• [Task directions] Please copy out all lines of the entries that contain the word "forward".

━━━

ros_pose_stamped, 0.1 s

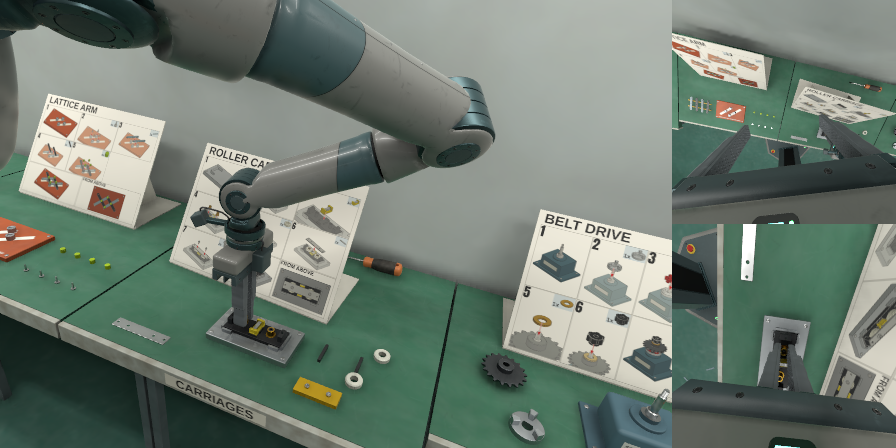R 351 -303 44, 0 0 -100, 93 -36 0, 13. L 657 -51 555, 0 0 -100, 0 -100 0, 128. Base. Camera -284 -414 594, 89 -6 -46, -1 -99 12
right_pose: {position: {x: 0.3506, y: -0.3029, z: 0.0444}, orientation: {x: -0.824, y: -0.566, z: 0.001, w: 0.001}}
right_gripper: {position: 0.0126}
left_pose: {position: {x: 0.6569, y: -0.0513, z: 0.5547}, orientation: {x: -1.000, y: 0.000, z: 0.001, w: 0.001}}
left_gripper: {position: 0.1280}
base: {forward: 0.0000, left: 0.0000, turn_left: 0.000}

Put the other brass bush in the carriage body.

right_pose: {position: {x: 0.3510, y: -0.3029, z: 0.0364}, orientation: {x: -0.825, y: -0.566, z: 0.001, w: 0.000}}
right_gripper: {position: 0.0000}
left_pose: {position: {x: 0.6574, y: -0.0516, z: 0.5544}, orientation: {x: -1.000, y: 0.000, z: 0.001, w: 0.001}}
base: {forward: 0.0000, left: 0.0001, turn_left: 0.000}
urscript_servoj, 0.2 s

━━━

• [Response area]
base: {forward: 0.0000, left: 0.0000, turn_left: 0.000}
base: {forward: 0.0000, left: 0.0001, turn_left: 0.000}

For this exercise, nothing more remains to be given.